Nicholas…he’s a jerk. The end. Apparently, a hot jerk. I mean Gavin Rossdale is fine, but you didn’t see Gwen sticking around after he acted like a complete idiot.

Evangeline…she’s obnoxious and spoiled. I know her story line wraps up the series, but there’s no way I would read her story. I’d probably just read the spoiler reviews to see if certain plots ended well.

And to me what made this all the more painful were the erotic scenes, because they felt forced. Not in quality or imagination, more like I kept yelling in my head the last thing these two should be doing is having sex. There’s hot and then there’s the whole uncomfortable feeling you get when your friend shares all the raunchy details of her escapade with Jerk Du Jour. I know the book justifies their relationship, because “true love,” but I just don’t buy it. Nicholas is a freaking narcissist, no one should even consider dating him.

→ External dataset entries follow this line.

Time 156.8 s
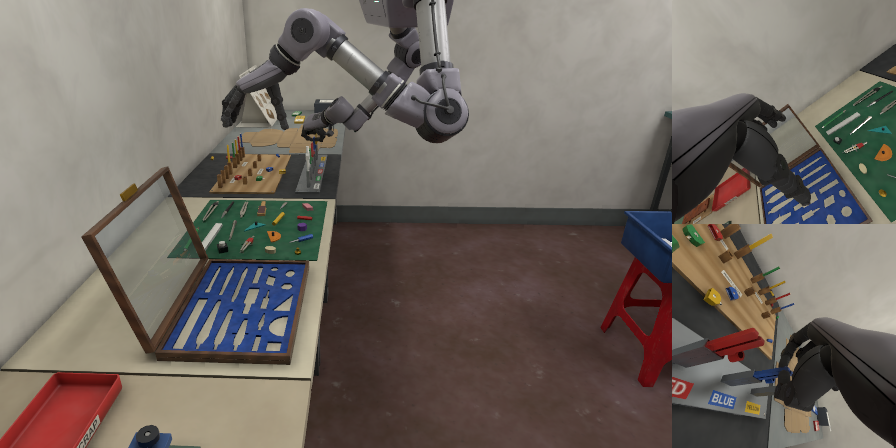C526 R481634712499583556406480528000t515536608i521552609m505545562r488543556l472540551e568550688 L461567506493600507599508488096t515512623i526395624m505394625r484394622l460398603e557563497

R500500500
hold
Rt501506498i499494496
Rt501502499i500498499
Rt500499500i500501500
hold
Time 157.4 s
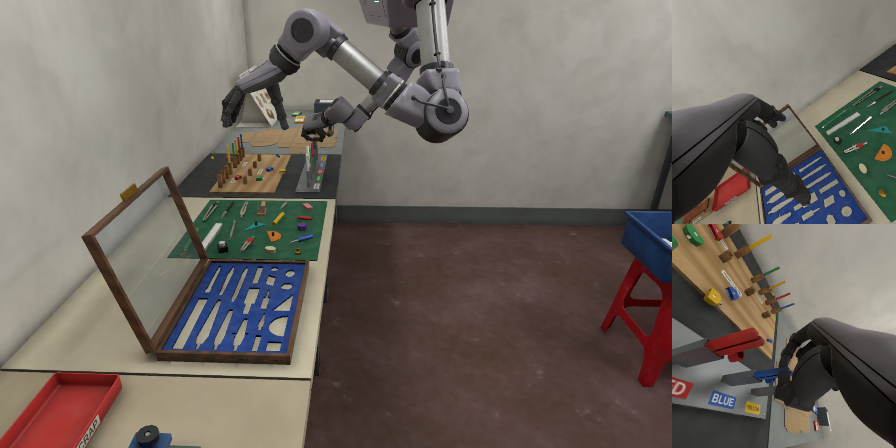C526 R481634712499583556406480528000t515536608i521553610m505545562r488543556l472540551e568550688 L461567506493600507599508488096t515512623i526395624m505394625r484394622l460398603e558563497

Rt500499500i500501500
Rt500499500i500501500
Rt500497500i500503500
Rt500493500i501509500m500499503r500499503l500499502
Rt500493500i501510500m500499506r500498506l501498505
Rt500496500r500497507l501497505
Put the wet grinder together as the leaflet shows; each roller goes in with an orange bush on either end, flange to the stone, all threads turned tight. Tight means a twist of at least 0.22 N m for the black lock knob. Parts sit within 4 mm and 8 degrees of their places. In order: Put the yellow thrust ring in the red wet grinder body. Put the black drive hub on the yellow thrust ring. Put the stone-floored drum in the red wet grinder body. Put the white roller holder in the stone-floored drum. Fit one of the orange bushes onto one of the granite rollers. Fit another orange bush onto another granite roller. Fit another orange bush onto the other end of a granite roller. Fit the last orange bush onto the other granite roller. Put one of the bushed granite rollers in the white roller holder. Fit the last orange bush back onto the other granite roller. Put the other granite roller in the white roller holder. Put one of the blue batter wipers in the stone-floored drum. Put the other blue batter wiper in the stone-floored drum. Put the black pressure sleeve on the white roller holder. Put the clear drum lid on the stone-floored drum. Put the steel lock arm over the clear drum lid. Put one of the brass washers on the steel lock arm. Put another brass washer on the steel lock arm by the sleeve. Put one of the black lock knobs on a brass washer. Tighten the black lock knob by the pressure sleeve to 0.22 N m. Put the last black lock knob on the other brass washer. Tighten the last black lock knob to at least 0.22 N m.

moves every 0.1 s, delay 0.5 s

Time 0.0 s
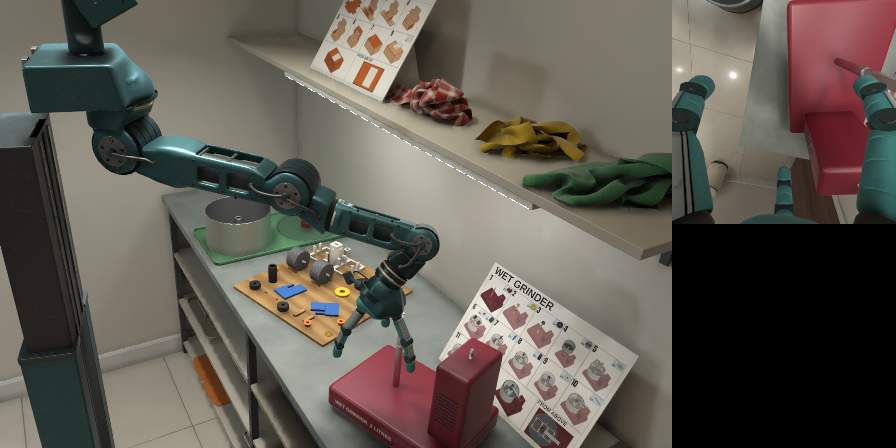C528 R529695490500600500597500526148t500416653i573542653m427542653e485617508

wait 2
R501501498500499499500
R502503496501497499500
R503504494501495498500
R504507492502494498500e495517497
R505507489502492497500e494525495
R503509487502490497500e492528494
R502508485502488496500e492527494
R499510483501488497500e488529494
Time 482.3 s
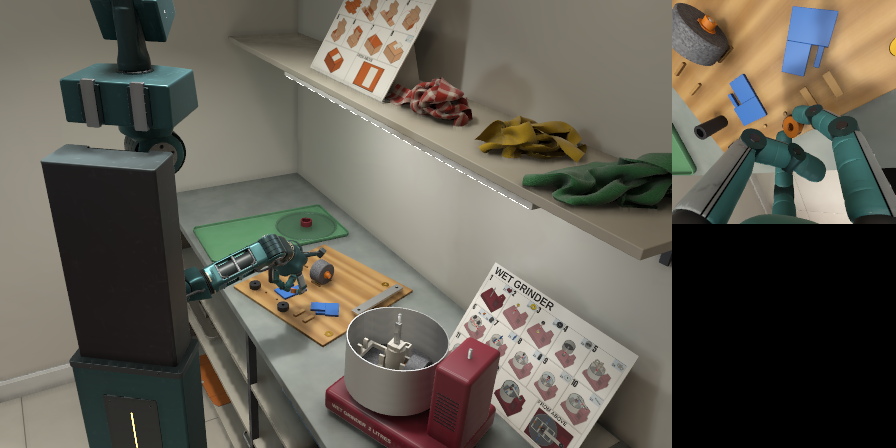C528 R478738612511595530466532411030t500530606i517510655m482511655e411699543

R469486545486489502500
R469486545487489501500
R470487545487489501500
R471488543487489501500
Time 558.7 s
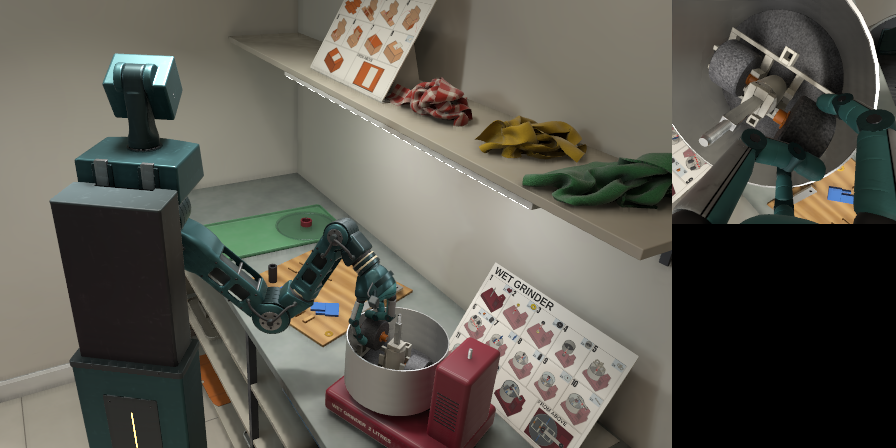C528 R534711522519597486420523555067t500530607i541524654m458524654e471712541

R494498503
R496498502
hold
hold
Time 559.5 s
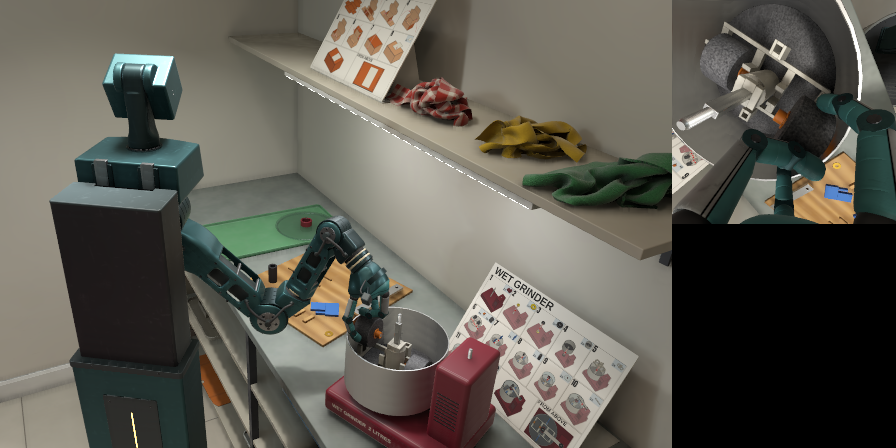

Which brings me to the strengths of this book, again the familial relationships and all the great nods and allusions to soap operas. With references to All My Children and a plot that comes straight out from my favorite telenovela of all time, Cañaveral de Pasiones, I definitely wanted to see if Rai’s novel had the same shocking end, but at last that would probably be resolved in Evangeline’s story. (However, if you loved Evangeline, you saintly reader, you’ve got to get to the end. This plot and story will be epic.)

I do wonder if the story wasn’t a romance between two broken people and maybe if she wrote something similar, but with that novel’s “Livvy” saying ‘Oh, hell no,” to such a worthless man if I would have liked it better. The thing is…I’m pretty sure I would.

She’s someone that could easily cross genres if her writing muse ever stirred for stories outside of romantic erotica. I definitely want to read her other novels. As long as I can avoid this particular series as I dislike Nicholas and Livvy’s relationship that much.